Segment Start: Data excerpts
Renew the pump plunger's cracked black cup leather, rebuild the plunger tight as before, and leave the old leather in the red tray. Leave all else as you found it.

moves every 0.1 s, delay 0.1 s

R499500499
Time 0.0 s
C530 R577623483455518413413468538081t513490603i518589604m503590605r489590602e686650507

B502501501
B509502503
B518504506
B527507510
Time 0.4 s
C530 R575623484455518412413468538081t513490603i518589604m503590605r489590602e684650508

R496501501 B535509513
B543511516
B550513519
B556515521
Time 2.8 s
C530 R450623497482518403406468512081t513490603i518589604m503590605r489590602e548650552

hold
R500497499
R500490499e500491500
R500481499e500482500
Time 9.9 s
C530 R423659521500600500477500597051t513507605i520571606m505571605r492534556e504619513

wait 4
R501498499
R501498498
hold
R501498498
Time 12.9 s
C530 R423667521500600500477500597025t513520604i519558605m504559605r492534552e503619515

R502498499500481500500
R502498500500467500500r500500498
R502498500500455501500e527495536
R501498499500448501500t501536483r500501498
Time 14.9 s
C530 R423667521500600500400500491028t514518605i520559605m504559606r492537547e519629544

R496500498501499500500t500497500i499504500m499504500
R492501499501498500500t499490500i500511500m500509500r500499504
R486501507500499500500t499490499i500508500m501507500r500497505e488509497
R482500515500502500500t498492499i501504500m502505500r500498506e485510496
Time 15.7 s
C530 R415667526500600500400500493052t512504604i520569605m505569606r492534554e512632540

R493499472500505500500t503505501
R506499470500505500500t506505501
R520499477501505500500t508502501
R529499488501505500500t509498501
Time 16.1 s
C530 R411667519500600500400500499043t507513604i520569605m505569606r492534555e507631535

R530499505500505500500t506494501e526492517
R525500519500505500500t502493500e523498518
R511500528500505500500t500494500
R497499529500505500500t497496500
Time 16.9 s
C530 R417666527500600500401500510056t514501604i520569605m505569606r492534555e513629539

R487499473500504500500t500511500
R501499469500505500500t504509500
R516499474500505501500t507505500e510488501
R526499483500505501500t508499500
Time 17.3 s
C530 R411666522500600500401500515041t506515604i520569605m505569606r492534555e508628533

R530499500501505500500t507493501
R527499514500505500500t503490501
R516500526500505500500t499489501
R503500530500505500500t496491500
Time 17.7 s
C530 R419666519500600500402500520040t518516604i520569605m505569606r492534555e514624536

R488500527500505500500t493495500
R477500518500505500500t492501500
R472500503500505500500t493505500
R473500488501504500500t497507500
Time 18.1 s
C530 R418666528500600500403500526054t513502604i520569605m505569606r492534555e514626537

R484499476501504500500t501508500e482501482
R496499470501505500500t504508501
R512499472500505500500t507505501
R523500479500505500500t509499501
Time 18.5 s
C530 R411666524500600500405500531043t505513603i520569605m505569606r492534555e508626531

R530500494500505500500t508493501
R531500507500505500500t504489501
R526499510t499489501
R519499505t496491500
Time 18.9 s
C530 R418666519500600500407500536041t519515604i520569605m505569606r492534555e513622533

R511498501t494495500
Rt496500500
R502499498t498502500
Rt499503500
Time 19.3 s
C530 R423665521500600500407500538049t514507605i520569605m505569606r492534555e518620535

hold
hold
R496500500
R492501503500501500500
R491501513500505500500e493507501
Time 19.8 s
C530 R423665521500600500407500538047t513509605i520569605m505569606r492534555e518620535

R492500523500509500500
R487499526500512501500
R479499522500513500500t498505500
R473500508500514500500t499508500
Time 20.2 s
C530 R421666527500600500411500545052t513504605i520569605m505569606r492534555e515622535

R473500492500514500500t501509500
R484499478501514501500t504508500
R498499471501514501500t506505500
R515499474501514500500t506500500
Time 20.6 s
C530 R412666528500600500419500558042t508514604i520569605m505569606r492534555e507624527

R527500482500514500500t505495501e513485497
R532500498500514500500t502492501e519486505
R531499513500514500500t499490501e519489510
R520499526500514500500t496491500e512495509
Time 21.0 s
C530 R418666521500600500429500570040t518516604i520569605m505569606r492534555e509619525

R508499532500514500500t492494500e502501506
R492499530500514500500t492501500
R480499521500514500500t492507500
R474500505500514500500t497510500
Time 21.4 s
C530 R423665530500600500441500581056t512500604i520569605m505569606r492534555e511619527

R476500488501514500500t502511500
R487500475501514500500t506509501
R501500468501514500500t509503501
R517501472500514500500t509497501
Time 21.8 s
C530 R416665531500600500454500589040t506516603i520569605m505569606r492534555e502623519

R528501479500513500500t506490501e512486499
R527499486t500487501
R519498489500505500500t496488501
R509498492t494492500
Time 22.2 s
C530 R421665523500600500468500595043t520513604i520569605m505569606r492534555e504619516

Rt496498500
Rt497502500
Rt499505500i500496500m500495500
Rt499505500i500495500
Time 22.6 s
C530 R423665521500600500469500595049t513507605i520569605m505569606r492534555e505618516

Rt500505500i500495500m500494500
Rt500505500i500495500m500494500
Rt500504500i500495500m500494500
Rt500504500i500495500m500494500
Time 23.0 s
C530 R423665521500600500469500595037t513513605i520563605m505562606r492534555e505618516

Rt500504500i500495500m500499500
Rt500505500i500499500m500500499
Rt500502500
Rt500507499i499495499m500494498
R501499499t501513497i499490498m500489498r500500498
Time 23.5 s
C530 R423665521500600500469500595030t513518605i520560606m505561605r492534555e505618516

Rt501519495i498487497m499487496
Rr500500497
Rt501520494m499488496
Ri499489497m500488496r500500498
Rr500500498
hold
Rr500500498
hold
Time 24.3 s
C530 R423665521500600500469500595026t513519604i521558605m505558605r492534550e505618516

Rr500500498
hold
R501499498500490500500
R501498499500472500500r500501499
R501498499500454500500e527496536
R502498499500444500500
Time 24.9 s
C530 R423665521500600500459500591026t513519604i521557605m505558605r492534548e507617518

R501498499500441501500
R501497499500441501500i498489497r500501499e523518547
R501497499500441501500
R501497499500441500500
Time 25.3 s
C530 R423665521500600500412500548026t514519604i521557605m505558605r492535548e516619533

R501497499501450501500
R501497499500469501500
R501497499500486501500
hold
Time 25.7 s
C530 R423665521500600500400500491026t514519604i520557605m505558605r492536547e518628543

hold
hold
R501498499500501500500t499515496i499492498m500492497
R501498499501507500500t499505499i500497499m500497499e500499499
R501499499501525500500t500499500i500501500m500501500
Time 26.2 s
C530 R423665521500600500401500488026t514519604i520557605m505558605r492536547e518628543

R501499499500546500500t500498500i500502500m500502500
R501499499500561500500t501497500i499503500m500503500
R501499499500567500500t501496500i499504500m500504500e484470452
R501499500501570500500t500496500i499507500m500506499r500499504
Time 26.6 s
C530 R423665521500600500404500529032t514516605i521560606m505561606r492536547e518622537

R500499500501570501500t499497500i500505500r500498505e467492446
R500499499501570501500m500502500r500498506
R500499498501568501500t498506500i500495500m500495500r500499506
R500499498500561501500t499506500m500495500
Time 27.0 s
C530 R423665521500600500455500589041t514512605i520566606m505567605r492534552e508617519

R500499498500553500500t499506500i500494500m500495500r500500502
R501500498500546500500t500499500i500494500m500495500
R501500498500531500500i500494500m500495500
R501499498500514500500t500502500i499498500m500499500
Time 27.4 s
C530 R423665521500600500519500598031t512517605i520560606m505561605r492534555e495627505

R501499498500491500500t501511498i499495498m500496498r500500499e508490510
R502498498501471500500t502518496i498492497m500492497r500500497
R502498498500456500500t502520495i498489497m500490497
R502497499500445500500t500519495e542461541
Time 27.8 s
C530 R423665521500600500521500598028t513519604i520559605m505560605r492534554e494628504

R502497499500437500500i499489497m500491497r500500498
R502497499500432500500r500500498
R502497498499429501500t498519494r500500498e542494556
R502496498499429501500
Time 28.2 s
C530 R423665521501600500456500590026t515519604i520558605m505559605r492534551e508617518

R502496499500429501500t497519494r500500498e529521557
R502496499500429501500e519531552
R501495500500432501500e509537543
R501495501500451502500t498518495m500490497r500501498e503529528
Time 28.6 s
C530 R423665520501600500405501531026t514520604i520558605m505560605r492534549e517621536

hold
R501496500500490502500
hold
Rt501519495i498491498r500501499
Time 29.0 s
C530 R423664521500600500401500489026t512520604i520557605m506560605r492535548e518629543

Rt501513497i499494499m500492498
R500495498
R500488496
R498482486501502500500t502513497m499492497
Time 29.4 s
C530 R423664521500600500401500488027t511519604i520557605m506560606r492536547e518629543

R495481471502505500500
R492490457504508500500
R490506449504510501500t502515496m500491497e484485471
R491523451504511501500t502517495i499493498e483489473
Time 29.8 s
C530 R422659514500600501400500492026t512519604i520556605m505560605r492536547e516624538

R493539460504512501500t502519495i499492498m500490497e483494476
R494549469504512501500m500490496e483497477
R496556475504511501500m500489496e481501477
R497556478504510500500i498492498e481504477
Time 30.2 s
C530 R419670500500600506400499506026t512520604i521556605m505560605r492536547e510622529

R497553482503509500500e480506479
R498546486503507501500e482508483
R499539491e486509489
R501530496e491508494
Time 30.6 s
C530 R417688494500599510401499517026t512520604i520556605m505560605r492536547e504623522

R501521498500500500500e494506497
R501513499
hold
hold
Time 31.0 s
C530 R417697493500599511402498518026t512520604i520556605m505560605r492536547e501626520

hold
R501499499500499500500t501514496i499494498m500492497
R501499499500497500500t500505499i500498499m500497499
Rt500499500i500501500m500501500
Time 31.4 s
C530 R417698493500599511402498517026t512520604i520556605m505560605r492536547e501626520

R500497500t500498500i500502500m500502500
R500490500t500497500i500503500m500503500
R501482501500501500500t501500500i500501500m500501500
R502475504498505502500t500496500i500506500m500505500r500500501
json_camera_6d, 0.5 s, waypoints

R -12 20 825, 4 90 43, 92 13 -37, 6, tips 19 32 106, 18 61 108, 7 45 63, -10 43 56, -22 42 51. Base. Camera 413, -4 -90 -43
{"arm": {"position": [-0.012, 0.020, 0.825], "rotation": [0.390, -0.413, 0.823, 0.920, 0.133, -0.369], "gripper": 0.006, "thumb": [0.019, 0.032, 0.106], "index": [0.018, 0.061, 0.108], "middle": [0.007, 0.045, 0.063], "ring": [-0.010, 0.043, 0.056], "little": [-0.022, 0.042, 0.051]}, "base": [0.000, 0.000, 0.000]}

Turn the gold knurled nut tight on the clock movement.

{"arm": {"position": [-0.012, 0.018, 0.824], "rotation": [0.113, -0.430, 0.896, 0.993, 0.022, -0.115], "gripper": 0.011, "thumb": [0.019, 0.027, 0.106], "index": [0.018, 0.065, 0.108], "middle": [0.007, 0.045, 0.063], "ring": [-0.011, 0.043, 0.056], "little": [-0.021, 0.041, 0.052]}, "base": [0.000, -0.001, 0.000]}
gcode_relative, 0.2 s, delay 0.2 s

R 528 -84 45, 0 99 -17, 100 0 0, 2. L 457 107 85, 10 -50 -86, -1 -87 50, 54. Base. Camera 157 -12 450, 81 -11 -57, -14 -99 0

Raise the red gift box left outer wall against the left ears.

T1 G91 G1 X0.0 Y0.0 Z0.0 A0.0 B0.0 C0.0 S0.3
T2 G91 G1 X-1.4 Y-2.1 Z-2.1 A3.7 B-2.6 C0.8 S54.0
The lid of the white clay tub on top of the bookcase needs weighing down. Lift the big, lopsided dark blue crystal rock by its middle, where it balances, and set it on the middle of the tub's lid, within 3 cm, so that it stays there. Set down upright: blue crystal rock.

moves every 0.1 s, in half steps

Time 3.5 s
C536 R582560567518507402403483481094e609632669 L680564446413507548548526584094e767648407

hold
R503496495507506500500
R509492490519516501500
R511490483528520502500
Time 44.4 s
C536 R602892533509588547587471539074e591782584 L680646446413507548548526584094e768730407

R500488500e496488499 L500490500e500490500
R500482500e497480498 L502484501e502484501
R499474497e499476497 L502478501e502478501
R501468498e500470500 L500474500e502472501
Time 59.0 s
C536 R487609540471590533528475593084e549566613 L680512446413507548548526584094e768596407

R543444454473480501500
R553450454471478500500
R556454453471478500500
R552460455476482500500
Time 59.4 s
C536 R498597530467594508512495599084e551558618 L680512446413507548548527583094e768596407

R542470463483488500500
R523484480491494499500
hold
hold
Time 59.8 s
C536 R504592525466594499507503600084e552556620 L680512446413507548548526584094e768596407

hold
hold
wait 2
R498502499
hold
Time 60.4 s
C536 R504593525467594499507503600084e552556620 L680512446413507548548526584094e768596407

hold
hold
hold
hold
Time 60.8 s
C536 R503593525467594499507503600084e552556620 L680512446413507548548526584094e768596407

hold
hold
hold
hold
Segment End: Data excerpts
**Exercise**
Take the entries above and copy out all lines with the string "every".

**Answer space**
moves every 0.1 s, delay 0.1 s
moves every 0.1 s, in half steps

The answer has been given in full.